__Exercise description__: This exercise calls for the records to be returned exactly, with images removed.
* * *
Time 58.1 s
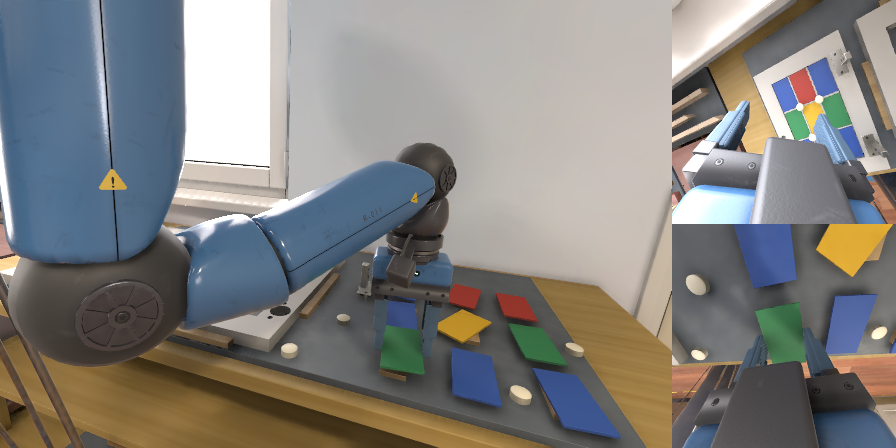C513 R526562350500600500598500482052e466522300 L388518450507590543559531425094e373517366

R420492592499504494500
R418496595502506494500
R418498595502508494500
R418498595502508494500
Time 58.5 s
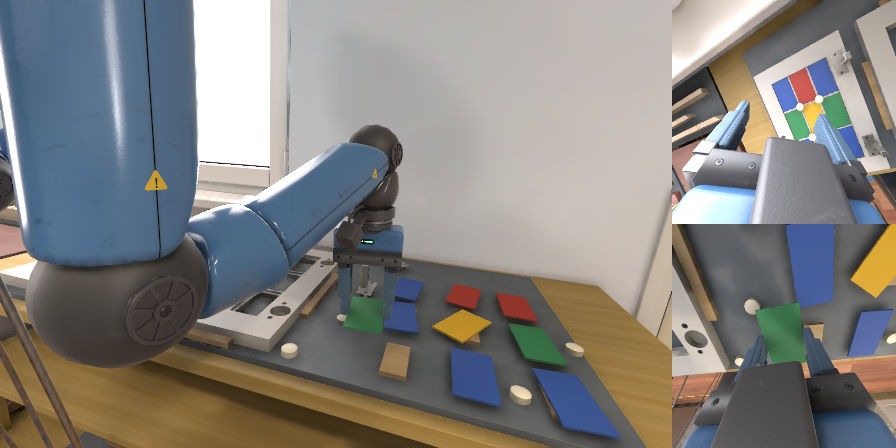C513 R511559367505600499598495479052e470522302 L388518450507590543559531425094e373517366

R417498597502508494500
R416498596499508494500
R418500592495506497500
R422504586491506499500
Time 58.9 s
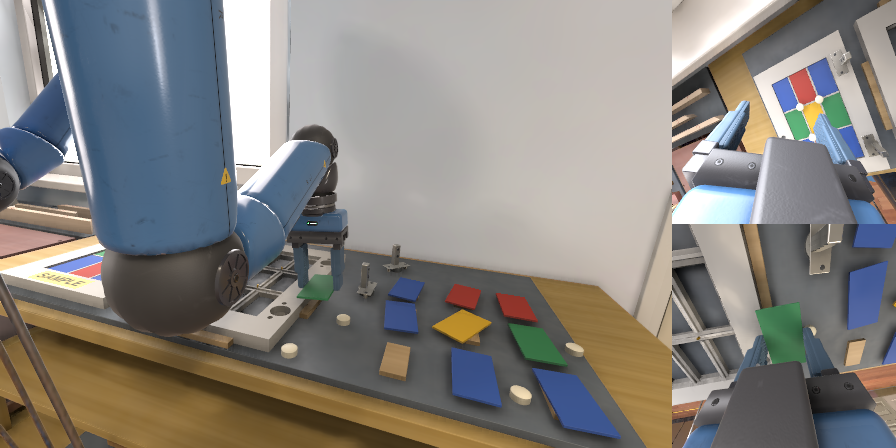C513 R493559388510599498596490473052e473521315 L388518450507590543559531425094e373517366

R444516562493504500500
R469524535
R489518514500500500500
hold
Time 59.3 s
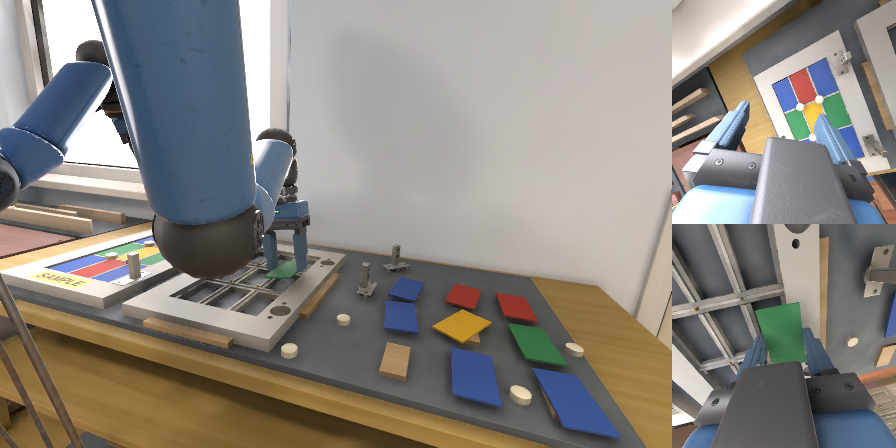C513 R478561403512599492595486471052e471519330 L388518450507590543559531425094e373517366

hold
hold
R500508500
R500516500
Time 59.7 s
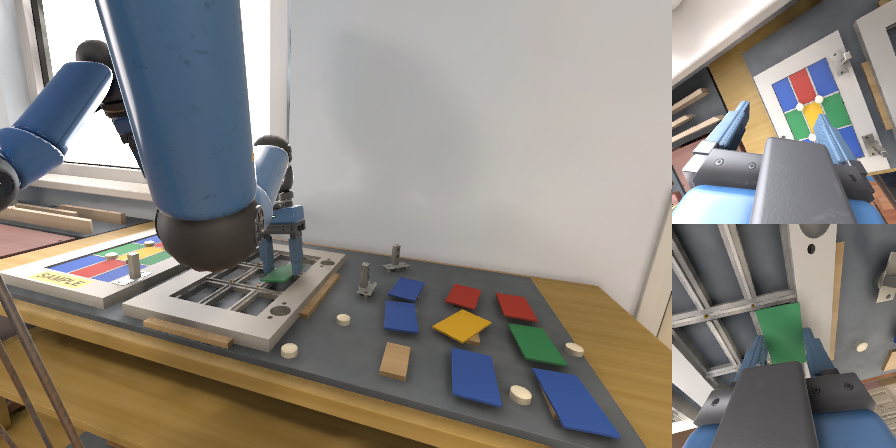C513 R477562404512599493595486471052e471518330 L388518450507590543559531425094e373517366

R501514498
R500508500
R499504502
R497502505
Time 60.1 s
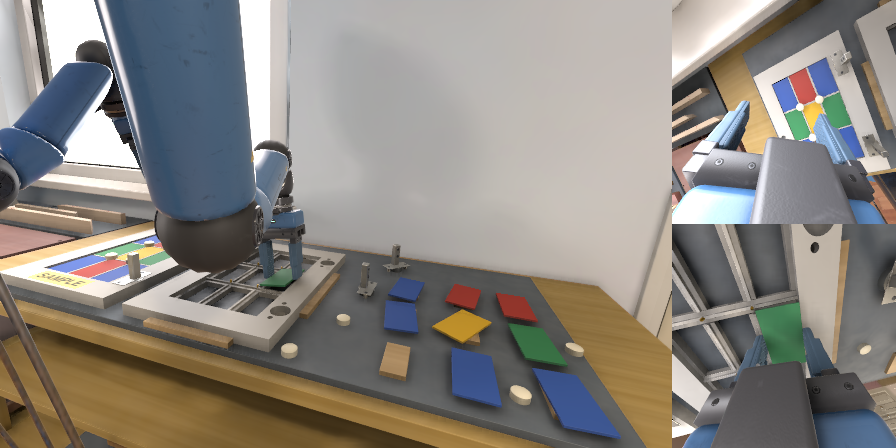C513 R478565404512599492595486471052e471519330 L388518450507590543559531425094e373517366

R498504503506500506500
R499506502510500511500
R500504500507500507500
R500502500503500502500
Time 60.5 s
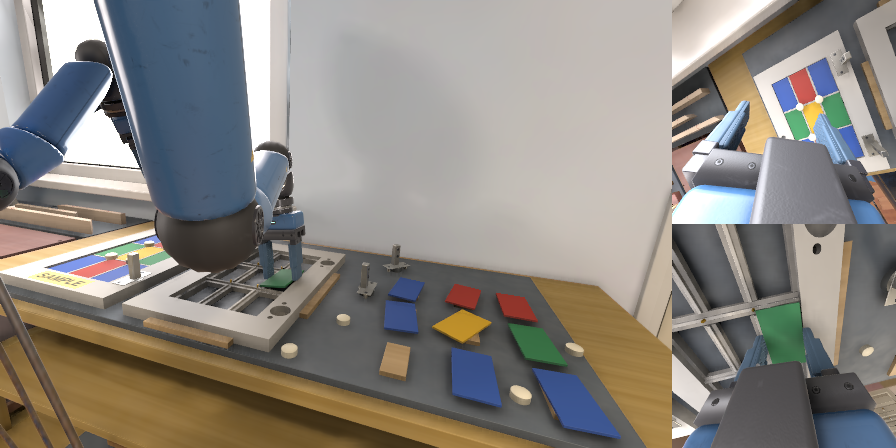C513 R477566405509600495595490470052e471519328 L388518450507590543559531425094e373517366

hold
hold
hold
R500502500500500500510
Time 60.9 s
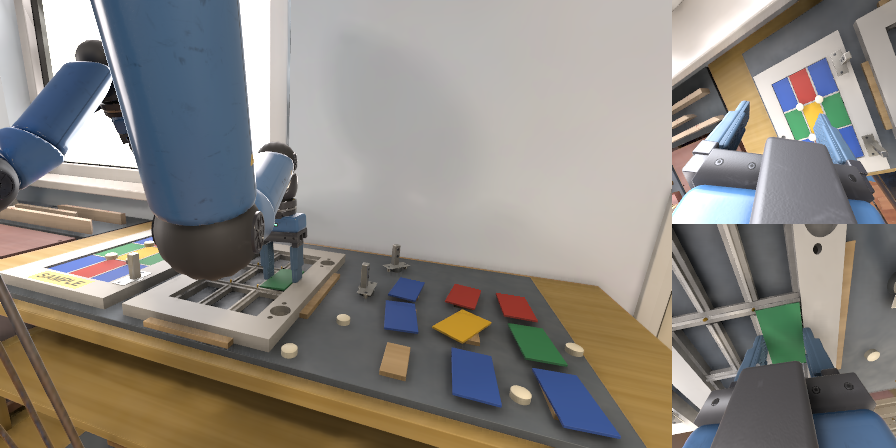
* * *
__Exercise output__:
Time 58.1 s
C513 R526562350500600500598500482052e466522300 L388518450507590543559531425094e373517366

R420492592499504494500
R418496595502506494500
R418498595502508494500
R418498595502508494500
Time 58.5 s
C513 R511559367505600499598495479052e470522302 L388518450507590543559531425094e373517366

R417498597502508494500
R416498596499508494500
R418500592495506497500
R422504586491506499500
Time 58.9 s
C513 R493559388510599498596490473052e473521315 L388518450507590543559531425094e373517366

R444516562493504500500
R469524535
R489518514500500500500
hold
Time 59.3 s
C513 R478561403512599492595486471052e471519330 L388518450507590543559531425094e373517366

hold
hold
R500508500
R500516500
Time 59.7 s
C513 R477562404512599493595486471052e471518330 L388518450507590543559531425094e373517366

R501514498
R500508500
R499504502
R497502505
Time 60.1 s
C513 R478565404512599492595486471052e471519330 L388518450507590543559531425094e373517366

R498504503506500506500
R499506502510500511500
R500504500507500507500
R500502500503500502500
Time 60.5 s
C513 R477566405509600495595490470052e471519328 L388518450507590543559531425094e373517366

hold
hold
hold
R500502500500500500510
Time 60.9 s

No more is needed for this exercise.